Adjugée 4 600€, cette montre écusson – No. 15198, datée de la fin du XVIIIe siècle et signée FRERES VEIGNEUR (Genève), a fait sensation. Retour sur l’histoire de cette montre de fantaisie exceptionnelle en or et émail.
Cet article a été rédigé d’après les recherches effectuées par notre expert Geoffroy Ader à qui nous adressons nos remerciements et notre reconnaissance.
Une montre de fantaisie
Contrairement à ce que l’on pourrait croire, cette montre fait partie de la catégorie des montres de fantaisie qui apparaissent à Genève à la fin du XVIIIe siècle. Elles se démarquent par leur originalité et leur préciosité. En forme de fruits (pomme ou poire) ou d’instruments de musique (bien souvent la mandoline), et décorées d’émail, ces montres sont des objets raffinés et luxueux.
Genève, coeur de l’horlogerie suisse ?
L’industrie horlogère se développe à Genève à partir du milieu du XVIe siècle, à l’heure où la ville accueille des protestants venus de toute l’Europe. Alors que le protestantisme prône une grande austérité, les orfèvres de la ville ont l’idée d’orner les montres de pierres précieuses et en font de véritables objets de luxe. L’horlogerie de luxe commence son ascension et encore aujourd’hui, Genève est considérée comme la plus importante cité horlogère de la planète. Elle accueille d’ailleurs le Patek Philippe Museum qui réunit, dans ses collections, les plus grands chefs d’oeuvre de l’horlogerie de luxe réalisés entre le XVIe et le XIXe siècle.
Genève et l’émaillage
Depuis le XVIIe siècle, Genève s’est transformé en un grand centre de l’émail. Connue depuis l’Antiquité, la technique de l’émaillage consiste à appliquer sur une surface métallique (majoritairement en cuivre pour les cadrans de montre) une poudre de verre coloré. Un liant (huile ou eau) est utilisé pour faciliter l’application des pigments. L’objet est ensuite placé dans un four, sous une très forte chaleur, afin d’obtenir cette fameuse surface vitrifiée, dure et brillante propre à l’émail.
Cette technique minutieuse nécessite une très grande maîtrise et transforme les simples montres en de véritables objets luxueux qui témoignent du génie des maîtres horlogers de cette époque.

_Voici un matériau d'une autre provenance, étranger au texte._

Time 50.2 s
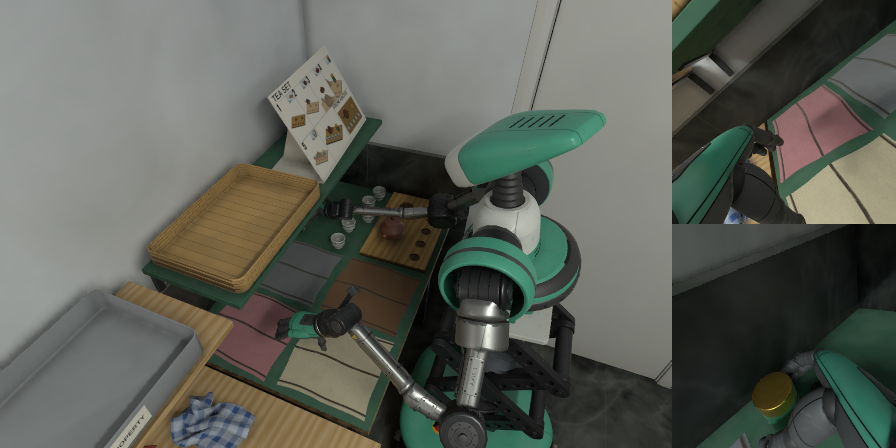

Réputées dans le monde entier, une partie de ces montres écussons en émail produite au XVIIIe siècle à Genève est dédiée à l’exportation. Les modèles, principalement destinés au marché asiatique, se révélaient alors très précieux.
Une montre signée
Les horlogers n’avaient pas spécialement pour habitude de signer leurs oeuvres à l’exception, nous indique Geoffroy Ader, « des horlogers spécialisés dans ce type de montre-objet ». Cette signature, rare, des « Frères Veigneur Ceret, Genève » donne encore plus de valeur à ce modèle. Les frères Veigneur, Isaac et Jean-Marc, sont actifs à Genève entre 1770 et 1798. « Horlogers connus pour leur production pour le marché chinois, ils sont répertoriés dans l’ouvrage de référence sur le sujet, La Montre Chinoise par Alfred Chapuis » (Geoffroy Ader).
Cette montre écusson vendue aux enchères dans notre salle des ventes est un très bel exemple des montres de fantaisie qui deviennent particulièrement à la mode au XVIIIe siècle à tel point qu’elles sont considérées, selon notre expert, comme « le souvenir préféré que l’on pouvait à l’époque rapporté de la cité de Calvin ».